Hardy begonia varieties are not cut back in autumn, as they usually continue to flower until shortly before the onset of winter. Here a pruning should only be done in early spring before the new growing season. In autumn only withered flowers and dried parts of the plant are removed.
end of winter/beginning of spring
From around February, indoor and outdoor begonias herald the end of winter and slowly return from hibernation to active life. Therefore they should be moved to a place that is warmer and brighter than their winter location. Houseplants enjoy the morning or evening sun on west or east windows. Outdoor begonias in pots or tubs should be exposed to a few hours of afternoon sun from mid-April. After the ice saints, outdoor begonias and tubers can go back into the garden or onto the balcony.
spring cut
At the end of March/beginning of April, plants that have flowered for a long time in the previous year can be cut. If parts of the plant have dried up over the winter months or have a very high level of moisture, they must be cut off. Otherwise, there is a risk of mold forming, especially with outdoor begonias and too much moisture if a lot of rain hits them after they have been put outside.

watering and fertilizing
Once the begonia has arrived at its spring location, the need for water slowly begins to increase. While outside this is usually still covered by rain, the indoor plants now need watering again, because the warmer location means that the soil dries out faster.

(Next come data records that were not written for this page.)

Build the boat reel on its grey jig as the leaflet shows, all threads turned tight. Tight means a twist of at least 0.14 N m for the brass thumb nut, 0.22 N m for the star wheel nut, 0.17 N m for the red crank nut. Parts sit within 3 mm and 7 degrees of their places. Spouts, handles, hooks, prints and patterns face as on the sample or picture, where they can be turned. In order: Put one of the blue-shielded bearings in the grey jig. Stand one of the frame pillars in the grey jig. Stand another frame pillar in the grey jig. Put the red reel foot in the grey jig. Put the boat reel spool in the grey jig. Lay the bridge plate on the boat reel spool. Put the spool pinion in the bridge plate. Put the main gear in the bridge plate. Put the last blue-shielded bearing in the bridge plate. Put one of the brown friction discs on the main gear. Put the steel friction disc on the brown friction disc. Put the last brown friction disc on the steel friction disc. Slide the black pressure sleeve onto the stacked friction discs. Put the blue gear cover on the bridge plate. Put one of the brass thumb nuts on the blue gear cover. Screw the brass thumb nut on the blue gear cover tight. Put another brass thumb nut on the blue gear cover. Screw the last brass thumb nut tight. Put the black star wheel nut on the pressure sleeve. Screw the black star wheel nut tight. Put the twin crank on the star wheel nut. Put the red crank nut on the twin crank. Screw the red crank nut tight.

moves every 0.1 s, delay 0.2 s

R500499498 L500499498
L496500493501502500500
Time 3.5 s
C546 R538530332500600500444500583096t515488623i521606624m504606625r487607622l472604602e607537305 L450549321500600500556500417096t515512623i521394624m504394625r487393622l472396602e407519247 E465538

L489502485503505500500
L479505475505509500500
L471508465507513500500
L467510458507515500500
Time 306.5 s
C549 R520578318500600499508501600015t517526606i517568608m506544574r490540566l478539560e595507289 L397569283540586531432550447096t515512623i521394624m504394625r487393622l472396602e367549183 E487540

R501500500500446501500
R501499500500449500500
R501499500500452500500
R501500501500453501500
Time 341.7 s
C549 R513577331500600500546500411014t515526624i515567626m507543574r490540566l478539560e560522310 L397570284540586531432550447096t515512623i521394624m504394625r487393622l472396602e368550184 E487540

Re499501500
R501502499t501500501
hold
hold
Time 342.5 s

All begonia species are fertilized as soon as they have been sprouted and the first green leaves appear on the new shoots. Initially, a pure green plant fertilizer should be used that is rich in nutrients and minerals to promote growth. As soon as the first flower buds can be seen, this can be replaced with bloom fertilizer.
tubers
Late February or early April is the best time to unwrap overwintered begonia tubers or bulbs from the newspaper and plant them in a nutrient-rich substrate. Then they temporarily need a light location, where they are still protected from frost. They, too, are then allowed to go outside after the ice saints.

Conclusion
Since the slate thrives in locations where other plants have little chance of surviving, it is worth bringing them through the winter optimally so that they can refresh unspectacular areas in the garden, on the balcony or in the living room with their colorful flowers the following year.
If you stick to the care points mentioned here before, during and after the winter period, you will be able to hibernate the begonias without any problems. In addition to this, it is also important to regularly check for pests, which the winter increasingly brings with it. No matter how perfect the care can be, if parasites can do their mischief undetected, even the best care is of no use, only a quick reaction to pest control.